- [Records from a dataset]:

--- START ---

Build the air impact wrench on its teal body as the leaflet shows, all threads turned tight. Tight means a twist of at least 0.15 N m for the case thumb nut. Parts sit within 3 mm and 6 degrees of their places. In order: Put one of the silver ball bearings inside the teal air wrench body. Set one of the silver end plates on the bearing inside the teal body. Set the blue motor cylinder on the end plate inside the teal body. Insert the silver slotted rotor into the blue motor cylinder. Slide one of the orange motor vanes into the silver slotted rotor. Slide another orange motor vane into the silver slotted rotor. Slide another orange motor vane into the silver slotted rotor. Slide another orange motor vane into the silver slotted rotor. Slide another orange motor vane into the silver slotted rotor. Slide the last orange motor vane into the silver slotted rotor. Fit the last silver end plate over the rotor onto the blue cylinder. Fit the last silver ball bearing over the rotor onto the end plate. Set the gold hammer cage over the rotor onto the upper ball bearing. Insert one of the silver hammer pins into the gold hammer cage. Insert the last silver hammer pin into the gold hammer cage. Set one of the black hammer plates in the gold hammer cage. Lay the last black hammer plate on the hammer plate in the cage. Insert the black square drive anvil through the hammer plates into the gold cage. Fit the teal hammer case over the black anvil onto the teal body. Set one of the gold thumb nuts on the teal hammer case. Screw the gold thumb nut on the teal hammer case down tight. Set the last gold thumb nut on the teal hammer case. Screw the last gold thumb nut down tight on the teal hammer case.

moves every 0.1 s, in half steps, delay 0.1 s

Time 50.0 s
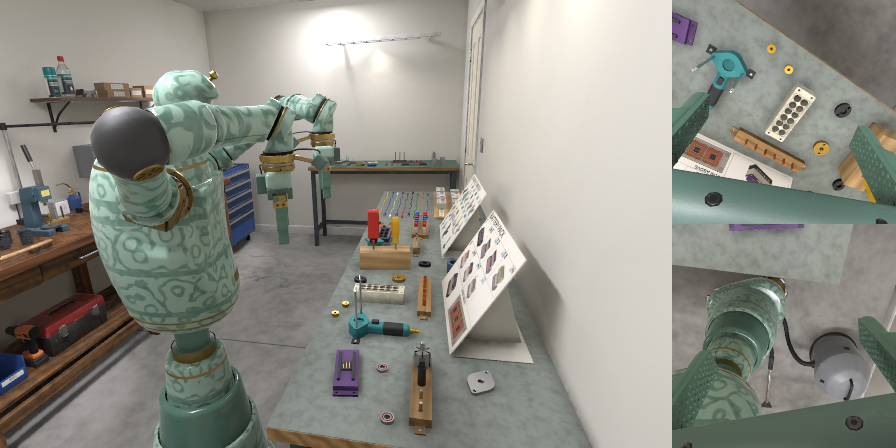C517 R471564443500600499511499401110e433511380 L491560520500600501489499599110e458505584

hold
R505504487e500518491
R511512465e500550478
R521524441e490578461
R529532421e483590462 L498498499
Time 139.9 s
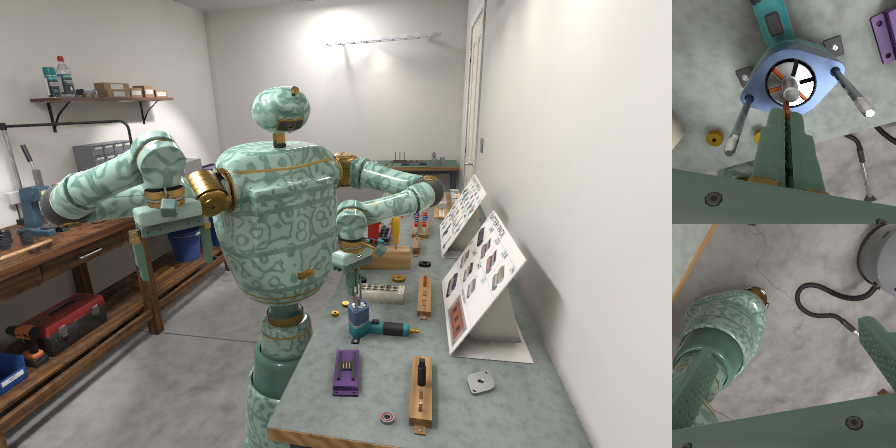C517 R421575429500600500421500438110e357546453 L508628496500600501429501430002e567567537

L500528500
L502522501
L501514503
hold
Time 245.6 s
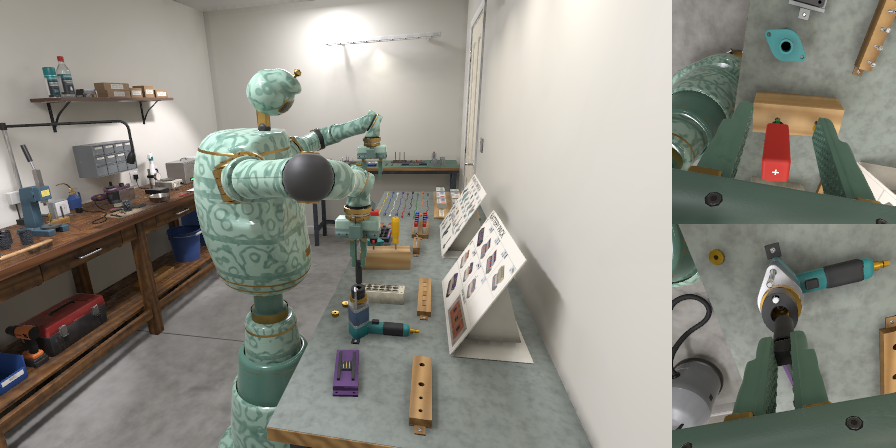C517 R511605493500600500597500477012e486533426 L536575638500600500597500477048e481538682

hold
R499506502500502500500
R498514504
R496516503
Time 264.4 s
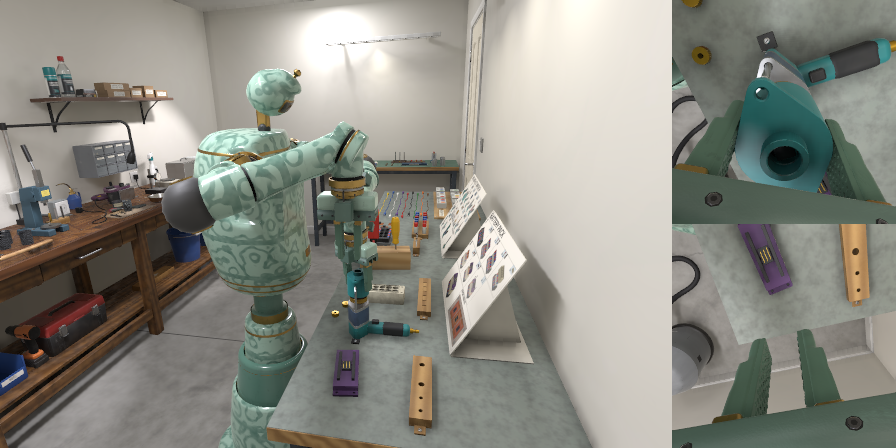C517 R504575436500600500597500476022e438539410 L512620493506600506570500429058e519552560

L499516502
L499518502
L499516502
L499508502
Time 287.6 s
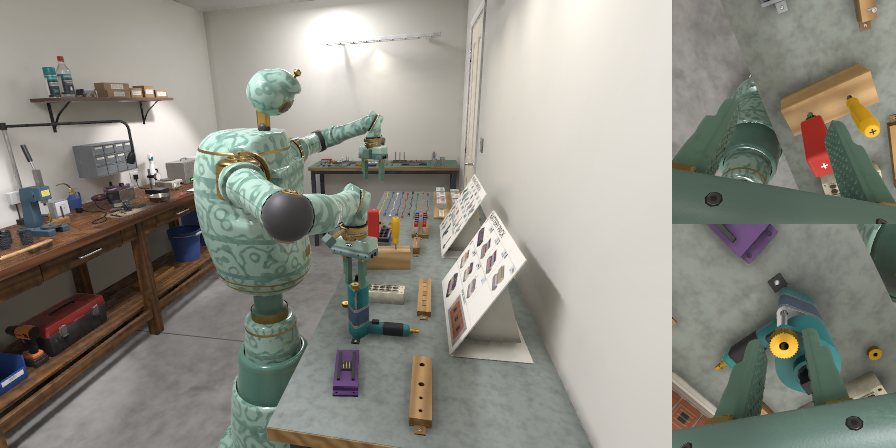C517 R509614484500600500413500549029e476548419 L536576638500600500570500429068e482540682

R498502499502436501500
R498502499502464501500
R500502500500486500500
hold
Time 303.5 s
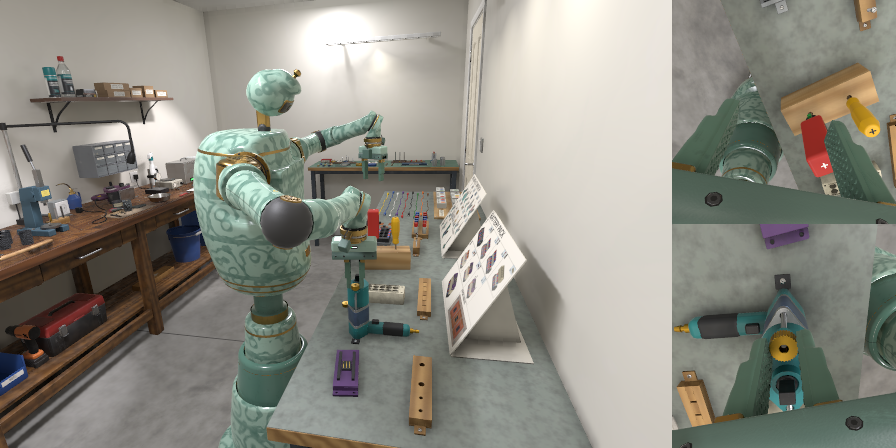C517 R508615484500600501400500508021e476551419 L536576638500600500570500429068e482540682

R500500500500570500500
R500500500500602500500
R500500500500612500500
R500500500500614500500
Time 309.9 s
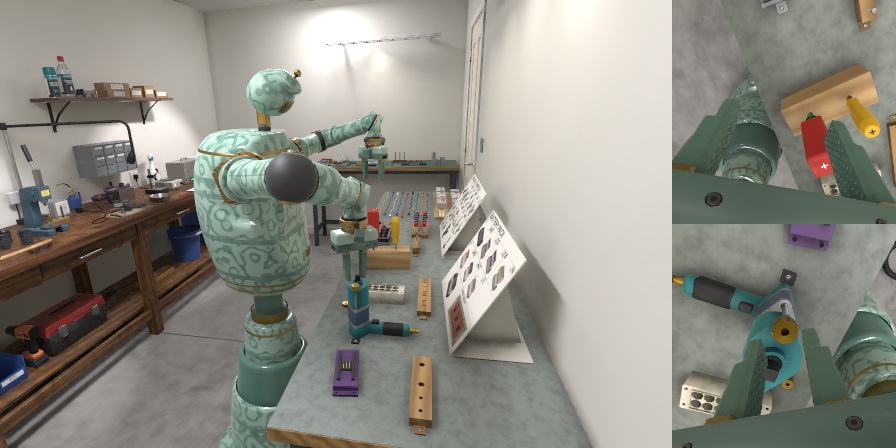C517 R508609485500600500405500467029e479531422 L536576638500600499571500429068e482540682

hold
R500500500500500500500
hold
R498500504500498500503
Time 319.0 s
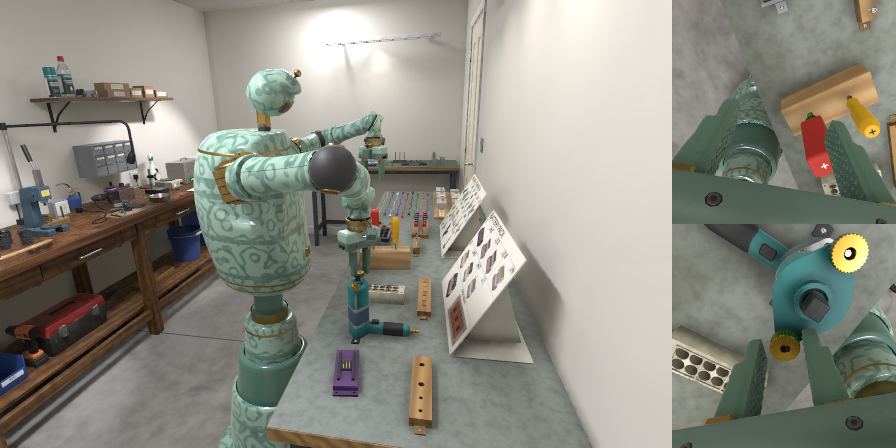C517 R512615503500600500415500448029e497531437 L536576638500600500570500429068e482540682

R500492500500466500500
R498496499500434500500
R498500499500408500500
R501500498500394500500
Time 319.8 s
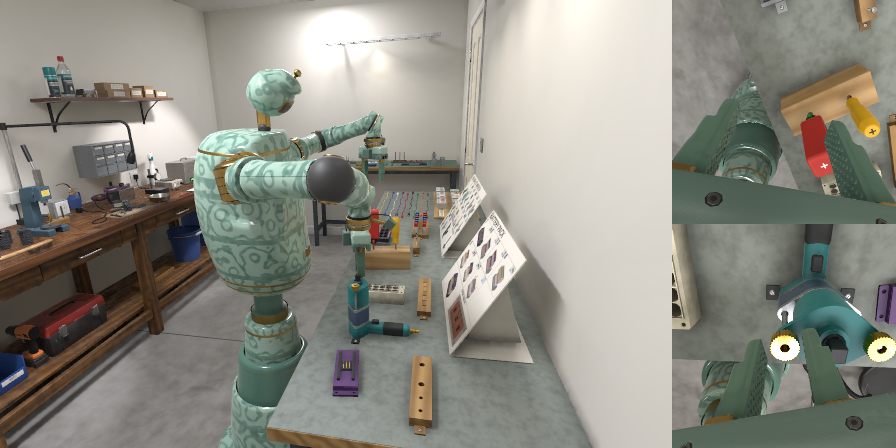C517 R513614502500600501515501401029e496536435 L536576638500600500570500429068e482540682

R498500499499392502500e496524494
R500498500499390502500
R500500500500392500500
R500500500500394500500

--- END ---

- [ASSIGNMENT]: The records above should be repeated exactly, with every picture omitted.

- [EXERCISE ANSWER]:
Build the air impact wrench on its teal body as the leaflet shows, all threads turned tight. Tight means a twist of at least 0.15 N m for the case thumb nut. Parts sit within 3 mm and 6 degrees of their places. In order: Put one of the silver ball bearings inside the teal air wrench body. Set one of the silver end plates on the bearing inside the teal body. Set the blue motor cylinder on the end plate inside the teal body. Insert the silver slotted rotor into the blue motor cylinder. Slide one of the orange motor vanes into the silver slotted rotor. Slide another orange motor vane into the silver slotted rotor. Slide another orange motor vane into the silver slotted rotor. Slide another orange motor vane into the silver slotted rotor. Slide another orange motor vane into the silver slotted rotor. Slide the last orange motor vane into the silver slotted rotor. Fit the last silver end plate over the rotor onto the blue cylinder. Fit the last silver ball bearing over the rotor onto the end plate. Set the gold hammer cage over the rotor onto the upper ball bearing. Insert one of the silver hammer pins into the gold hammer cage. Insert the last silver hammer pin into the gold hammer cage. Set one of the black hammer plates in the gold hammer cage. Lay the last black hammer plate on the hammer plate in the cage. Insert the black square drive anvil through the hammer plates into the gold cage. Fit the teal hammer case over the black anvil onto the teal body. Set one of the gold thumb nuts on the teal hammer case. Screw the gold thumb nut on the teal hammer case down tight. Set the last gold thumb nut on the teal hammer case. Screw the last gold thumb nut down tight on the teal hammer case.

moves every 0.1 s, in half steps, delay 0.1 s

Time 50.0 s
C517 R471564443500600499511499401110e433511380 L491560520500600501489499599110e458505584

hold
R505504487e500518491
R511512465e500550478
R521524441e490578461
R529532421e483590462 L498498499
Time 139.9 s
C517 R421575429500600500421500438110e357546453 L508628496500600501429501430002e567567537

L500528500
L502522501
L501514503
hold
Time 245.6 s
C517 R511605493500600500597500477012e486533426 L536575638500600500597500477048e481538682

hold
R499506502500502500500
R498514504
R496516503
Time 264.4 s
C517 R504575436500600500597500476022e438539410 L512620493506600506570500429058e519552560

L499516502
L499518502
L499516502
L499508502
Time 287.6 s
C517 R509614484500600500413500549029e476548419 L536576638500600500570500429068e482540682

R498502499502436501500
R498502499502464501500
R500502500500486500500
hold
Time 303.5 s
C517 R508615484500600501400500508021e476551419 L536576638500600500570500429068e482540682

R500500500500570500500
R500500500500602500500
R500500500500612500500
R500500500500614500500
Time 309.9 s
C517 R508609485500600500405500467029e479531422 L536576638500600499571500429068e482540682

hold
R500500500500500500500
hold
R498500504500498500503
Time 319.0 s
C517 R512615503500600500415500448029e497531437 L536576638500600500570500429068e482540682

R500492500500466500500
R498496499500434500500
R498500499500408500500
R501500498500394500500
Time 319.8 s
C517 R513614502500600501515501401029e496536435 L536576638500600500570500429068e482540682

R498500499499392502500e496524494
R500498500499390502500
R500500500500392500500
R500500500500394500500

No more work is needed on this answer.